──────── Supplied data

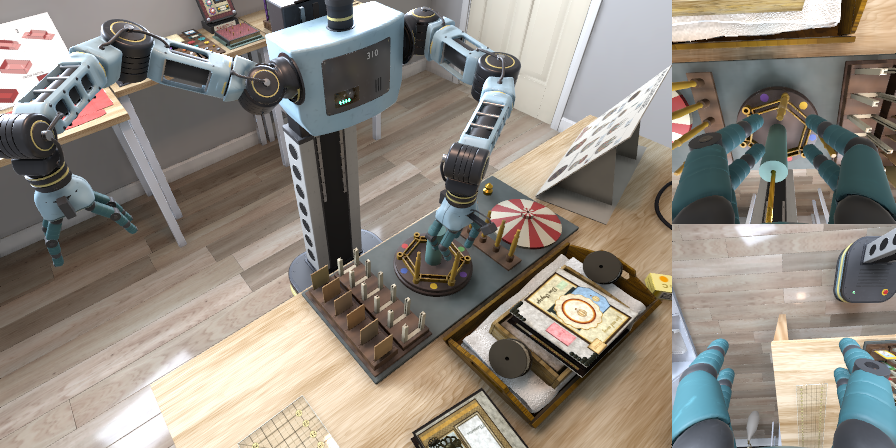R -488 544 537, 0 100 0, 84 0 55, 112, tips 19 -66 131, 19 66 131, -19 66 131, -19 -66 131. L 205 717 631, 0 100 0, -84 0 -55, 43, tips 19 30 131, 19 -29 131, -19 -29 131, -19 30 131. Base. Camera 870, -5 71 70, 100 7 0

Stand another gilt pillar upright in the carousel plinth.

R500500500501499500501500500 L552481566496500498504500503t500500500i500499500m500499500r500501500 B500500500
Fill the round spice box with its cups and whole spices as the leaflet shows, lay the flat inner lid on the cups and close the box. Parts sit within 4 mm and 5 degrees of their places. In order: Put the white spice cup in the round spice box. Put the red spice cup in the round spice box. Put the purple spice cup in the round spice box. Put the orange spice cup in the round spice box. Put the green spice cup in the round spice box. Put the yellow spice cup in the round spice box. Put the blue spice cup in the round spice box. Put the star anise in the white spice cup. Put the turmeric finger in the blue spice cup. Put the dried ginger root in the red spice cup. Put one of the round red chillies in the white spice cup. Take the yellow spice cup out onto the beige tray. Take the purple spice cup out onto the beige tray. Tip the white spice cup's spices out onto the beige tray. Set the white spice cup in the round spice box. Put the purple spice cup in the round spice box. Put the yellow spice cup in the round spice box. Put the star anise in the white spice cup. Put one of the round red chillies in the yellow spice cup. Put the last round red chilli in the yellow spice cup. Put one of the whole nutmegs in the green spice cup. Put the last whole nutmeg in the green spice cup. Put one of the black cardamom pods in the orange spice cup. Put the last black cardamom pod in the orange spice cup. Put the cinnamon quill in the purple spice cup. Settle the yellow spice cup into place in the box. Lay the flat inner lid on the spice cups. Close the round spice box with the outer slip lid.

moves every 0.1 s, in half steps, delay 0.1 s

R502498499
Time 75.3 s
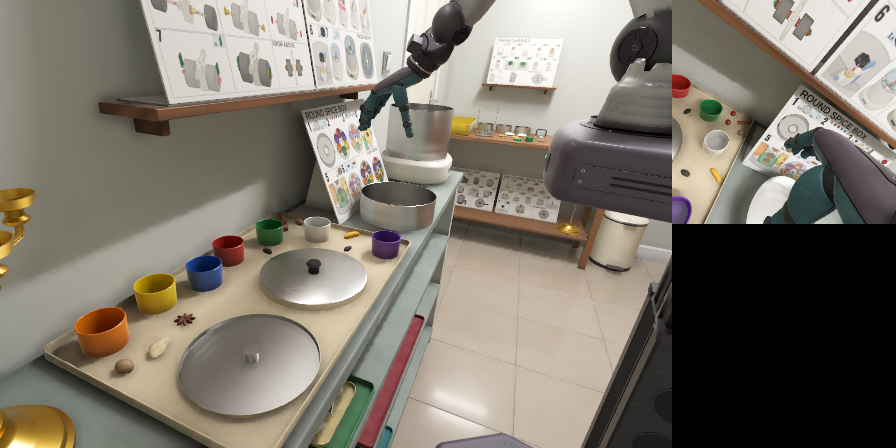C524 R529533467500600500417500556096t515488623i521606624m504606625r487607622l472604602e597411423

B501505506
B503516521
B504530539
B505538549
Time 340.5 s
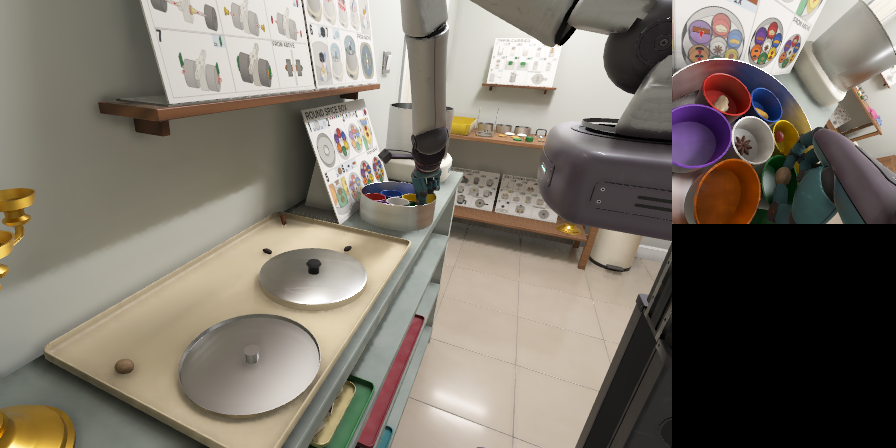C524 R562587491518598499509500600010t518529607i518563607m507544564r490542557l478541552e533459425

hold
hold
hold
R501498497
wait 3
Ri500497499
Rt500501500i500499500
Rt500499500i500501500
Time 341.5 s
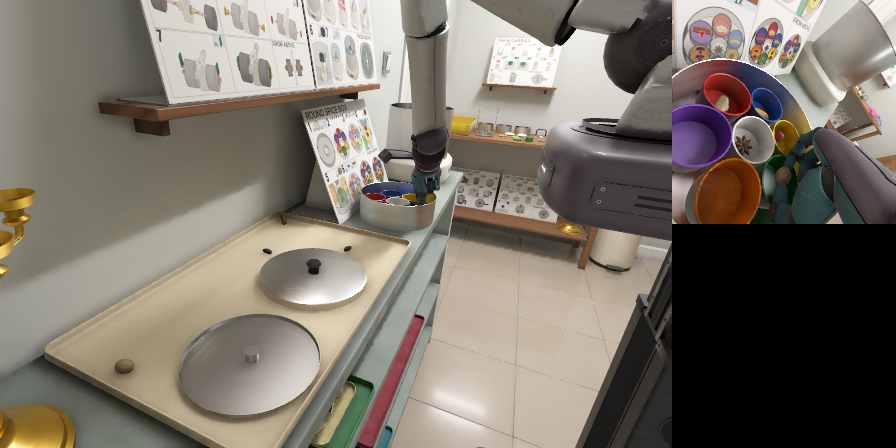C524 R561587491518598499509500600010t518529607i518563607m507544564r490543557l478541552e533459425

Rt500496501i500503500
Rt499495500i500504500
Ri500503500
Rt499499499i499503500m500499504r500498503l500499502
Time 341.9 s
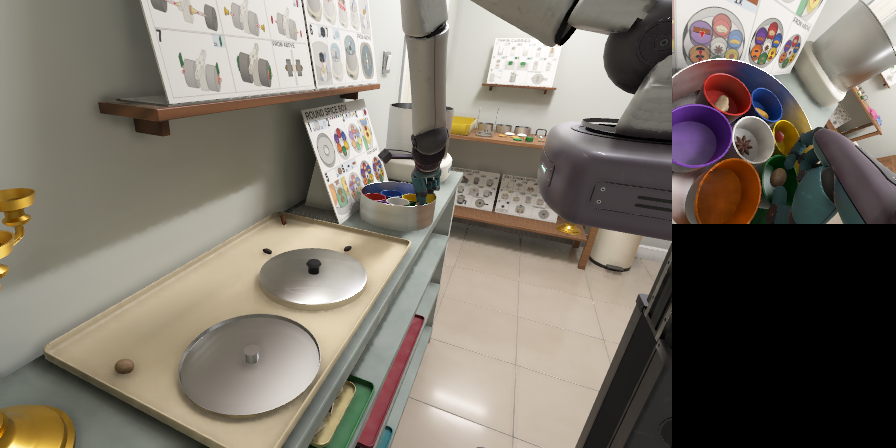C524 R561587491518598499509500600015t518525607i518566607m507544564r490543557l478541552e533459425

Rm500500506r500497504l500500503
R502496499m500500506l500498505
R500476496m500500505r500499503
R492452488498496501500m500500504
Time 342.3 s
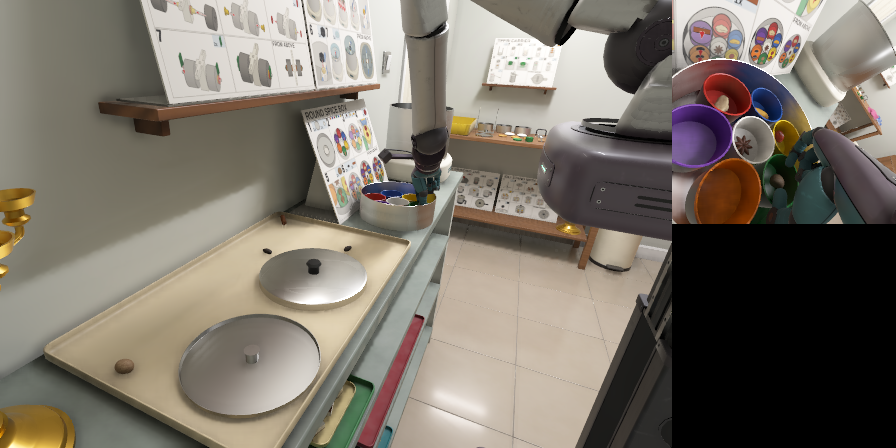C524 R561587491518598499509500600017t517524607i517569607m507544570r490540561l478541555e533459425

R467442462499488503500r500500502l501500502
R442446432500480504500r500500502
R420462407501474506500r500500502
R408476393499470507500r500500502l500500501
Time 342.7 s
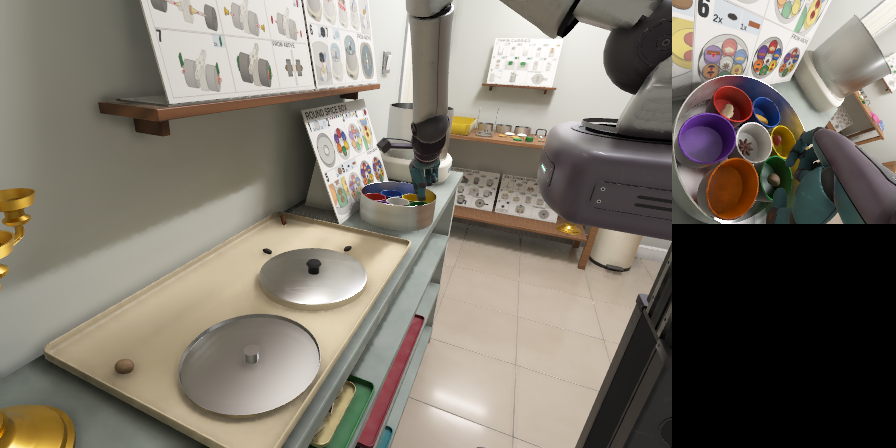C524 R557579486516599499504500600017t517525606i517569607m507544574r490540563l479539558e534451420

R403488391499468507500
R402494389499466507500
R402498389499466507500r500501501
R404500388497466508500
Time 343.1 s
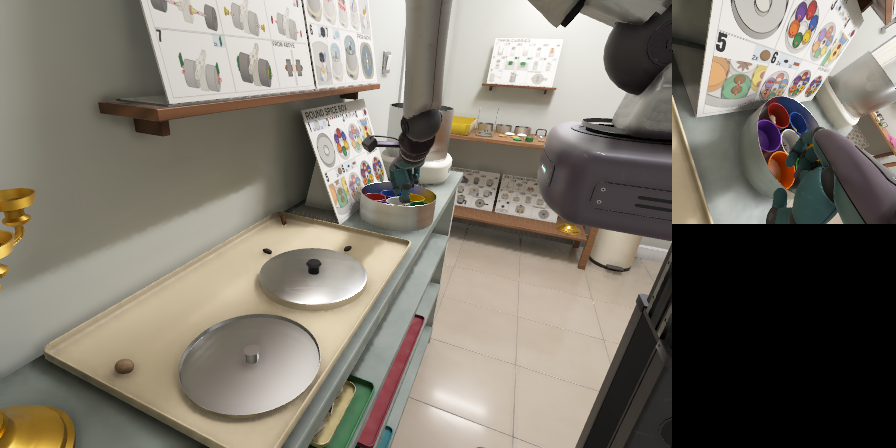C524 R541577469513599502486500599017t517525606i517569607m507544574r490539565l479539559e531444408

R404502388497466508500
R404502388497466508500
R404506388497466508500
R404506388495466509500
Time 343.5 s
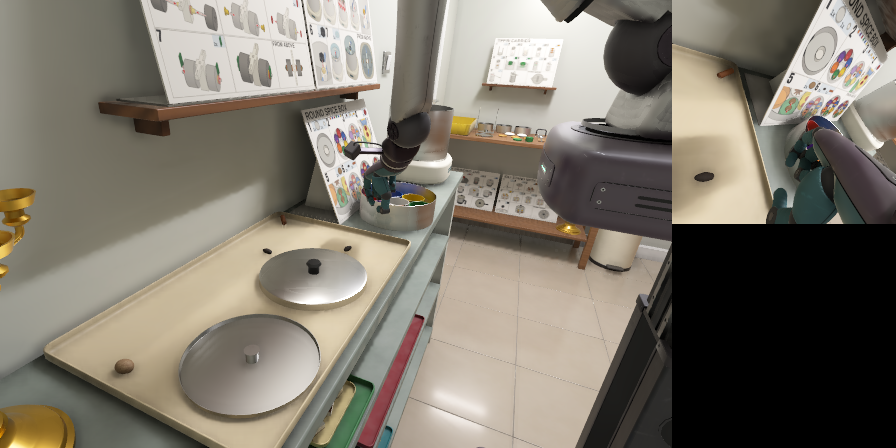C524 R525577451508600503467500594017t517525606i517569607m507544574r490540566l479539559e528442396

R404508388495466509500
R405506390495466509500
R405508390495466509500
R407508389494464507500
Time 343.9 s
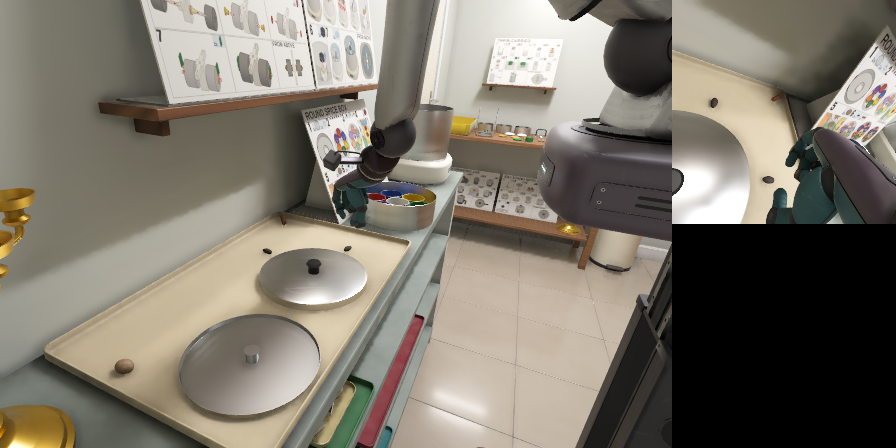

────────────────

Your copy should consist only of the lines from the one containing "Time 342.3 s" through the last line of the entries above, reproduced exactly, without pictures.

Time 342.3 s
C524 R561587491518598499509500600017t517524607i517569607m507544570r490540561l478541555e533459425

R467442462499488503500r500500502l501500502
R442446432500480504500r500500502
R420462407501474506500r500500502
R408476393499470507500r500500502l500500501
Time 342.7 s
C524 R557579486516599499504500600017t517525606i517569607m507544574r490540563l479539558e534451420

R403488391499468507500
R402494389499466507500
R402498389499466507500r500501501
R404500388497466508500
Time 343.1 s
C524 R541577469513599502486500599017t517525606i517569607m507544574r490539565l479539559e531444408

R404502388497466508500
R404502388497466508500
R404506388497466508500
R404506388495466509500
Time 343.5 s
C524 R525577451508600503467500594017t517525606i517569607m507544574r490540566l479539559e528442396

R404508388495466509500
R405506390495466509500
R405508390495466509500
R407508389494464507500
Time 343.9 s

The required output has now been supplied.